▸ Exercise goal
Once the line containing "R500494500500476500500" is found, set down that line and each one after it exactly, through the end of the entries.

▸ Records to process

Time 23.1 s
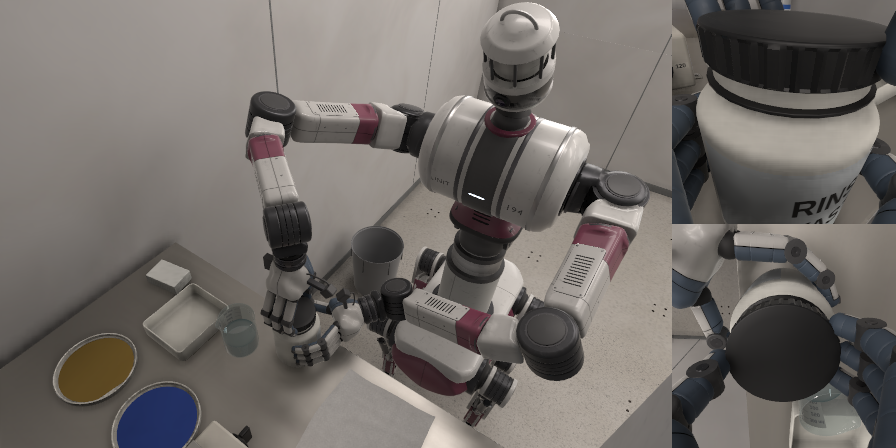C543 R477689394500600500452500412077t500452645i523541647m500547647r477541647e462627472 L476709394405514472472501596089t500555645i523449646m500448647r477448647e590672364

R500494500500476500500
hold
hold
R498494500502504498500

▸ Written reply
R500494500500476500500
hold
hold
R498494500502504498500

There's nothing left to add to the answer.